Ale grupa Gino Rossi przekonuje, że z powodu odmiennej struktury kosztów jest w znacznie lepszej sytuacji niż inne notowane na giełdzie spółki z branży.
– Obuwnicze Gino Rossi jest producentem i blisko 90 proc. sprzedawanej oferty jest produkowane przez spółkę. Jako producent ma większe możliwości kształtowania marży niż klasyczni detaliści, będący importerami gotowych towarów – mówi Tomasz Malicki, prezes firmy. Podaje, że w strukturze kosztów własnych sprzedaży (KWS) spółki Gino Rossi około 70 proc. przypada na zakup materiałów, 30 proc. zaś to robocizna. Natomiast u importerów zakup towarów stanowi blisko 100 proc. KWS. – W strukturze zakupów spółki Gino Rossi 50 proc. to zakupy denominowane w euro, więc w całej wartości KWS koszty w euro to tylko 35 proc.
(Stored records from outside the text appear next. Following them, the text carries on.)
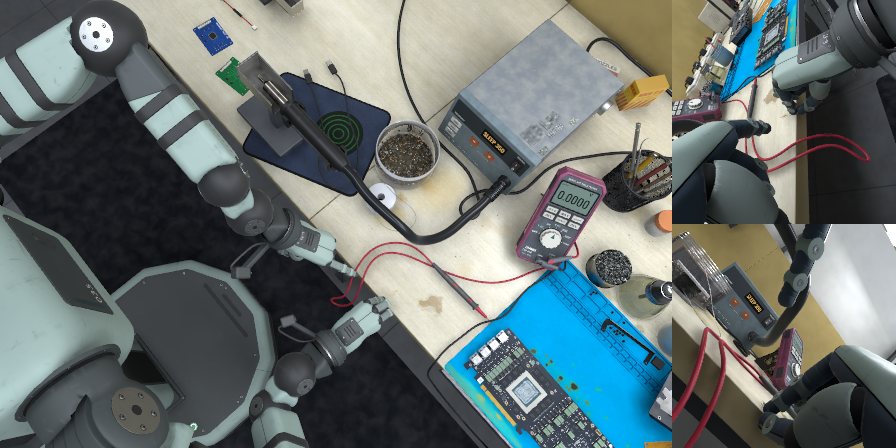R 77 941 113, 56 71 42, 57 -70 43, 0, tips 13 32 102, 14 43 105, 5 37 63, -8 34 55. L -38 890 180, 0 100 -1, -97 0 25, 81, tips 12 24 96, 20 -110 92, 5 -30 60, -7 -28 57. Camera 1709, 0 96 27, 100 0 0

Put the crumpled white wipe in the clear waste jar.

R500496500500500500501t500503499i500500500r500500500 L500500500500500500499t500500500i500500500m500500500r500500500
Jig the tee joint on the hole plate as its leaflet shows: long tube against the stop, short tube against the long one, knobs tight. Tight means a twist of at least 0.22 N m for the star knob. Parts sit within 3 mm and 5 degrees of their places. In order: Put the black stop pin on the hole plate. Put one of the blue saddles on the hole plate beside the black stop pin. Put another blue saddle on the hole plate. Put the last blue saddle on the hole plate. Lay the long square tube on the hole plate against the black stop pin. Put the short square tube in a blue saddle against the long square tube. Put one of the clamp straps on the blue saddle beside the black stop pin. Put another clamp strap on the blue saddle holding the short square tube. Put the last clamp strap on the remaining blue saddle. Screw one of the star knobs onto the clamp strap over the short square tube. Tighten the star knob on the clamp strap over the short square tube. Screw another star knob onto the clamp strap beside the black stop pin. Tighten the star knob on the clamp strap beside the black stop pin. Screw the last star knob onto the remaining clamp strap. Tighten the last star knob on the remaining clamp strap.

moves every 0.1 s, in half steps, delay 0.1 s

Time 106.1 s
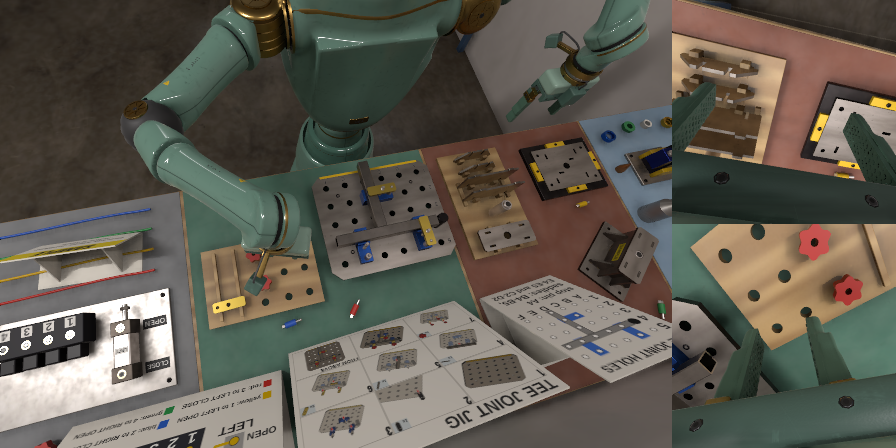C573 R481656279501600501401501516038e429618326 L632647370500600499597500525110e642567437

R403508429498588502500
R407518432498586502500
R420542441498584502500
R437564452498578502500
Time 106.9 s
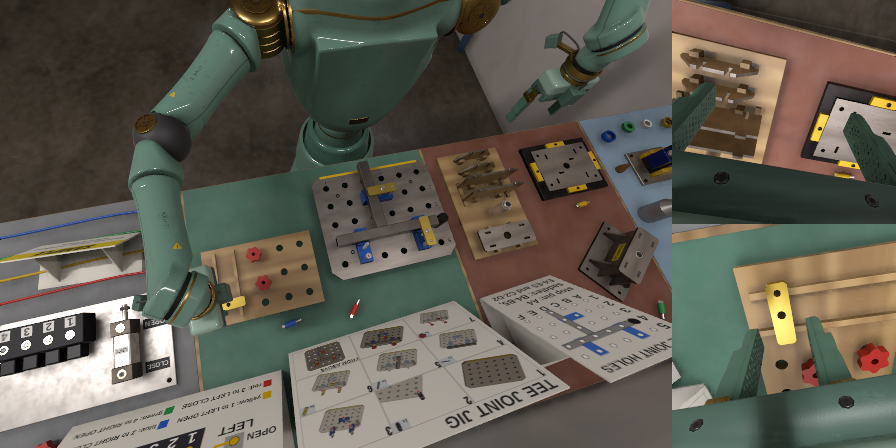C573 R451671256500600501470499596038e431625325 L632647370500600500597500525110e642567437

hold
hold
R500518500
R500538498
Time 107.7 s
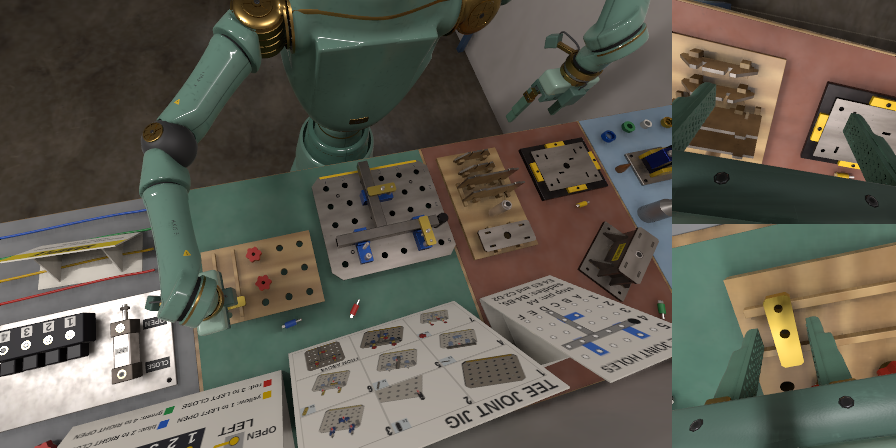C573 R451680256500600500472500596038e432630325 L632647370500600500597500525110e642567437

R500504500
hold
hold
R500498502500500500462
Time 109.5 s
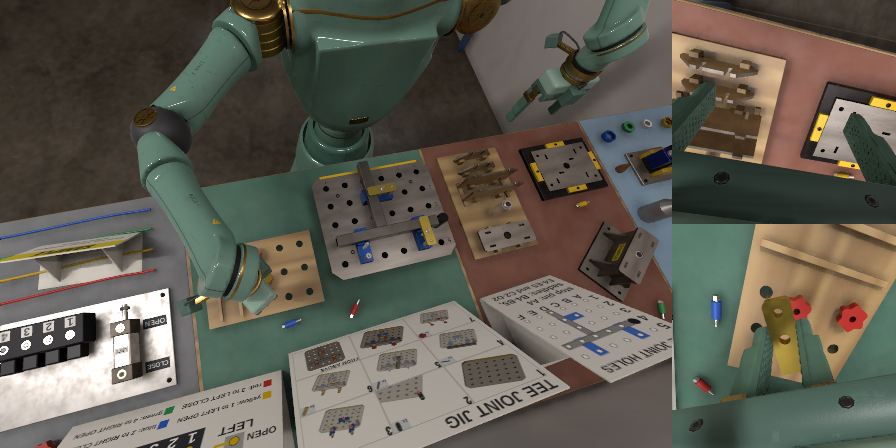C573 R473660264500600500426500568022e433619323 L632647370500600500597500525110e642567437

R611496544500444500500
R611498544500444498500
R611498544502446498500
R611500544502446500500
Dodatkowo należy pamiętać, że w przypadku Gino Rossi produkcja trwa przez cały rok, a zatem i płatności za materiały są rozłożone w czasie. W konsekwencji spółka jest w stanie lepiej niż importerzy zarządzać terminami płatności, wykorzystując korzystne wahania kursu euro/złoty – mówi Malicki.
Nieco inaczej sytuacja wygląda w odzieżowej spółce zależnej Simple CP. – Tutaj, w uproszczeniu, zakupy w euro stanowią około 40 proc. kosztów wytworzenia. Ta wartość zakupów w euro dotyczy zakupów komponentów, które następnie są odsprzedawane do szwalni, oraz gotowych uszytych towarów, które są następnie nabywane przez Simple, gdzie płatność następuje już w złotych. Gdyby wyłączyć tę dublującą się wartość kosztów i przychodów realizowanych ze szwalniami, koszty ponoszone w euro stanowiłyby około 25 proc. kosztów zakupu – wyjaśnia Malicki. Dodaje, że podobnie jak w segmencie obuwniczym także w odzieżowym produkcja w szwalniach współpracujących z Simple rozłożona jest w trakcie roku, zakupy materiałów też prowadzone są w trybie ciągłym, co pozwala na elastyczne zarządzanie płatnościami. – W dużej mierze niweluje to wpływ krótkoterminowych wahań kursu euro na nasze wyniki. Jako producentowi jest nam też łatwiej dostosować ceny dla klienta końcowego. W przypadku długoterminowego umocnienia euro możemy zastąpić część zakupów dokonywanych w tej walucie towarami z Polski – dodaje Malicki. Grupa nie ma ekspozycji na dolara. W euro płaci prawie wszystkie czynsze za swoje sklepy.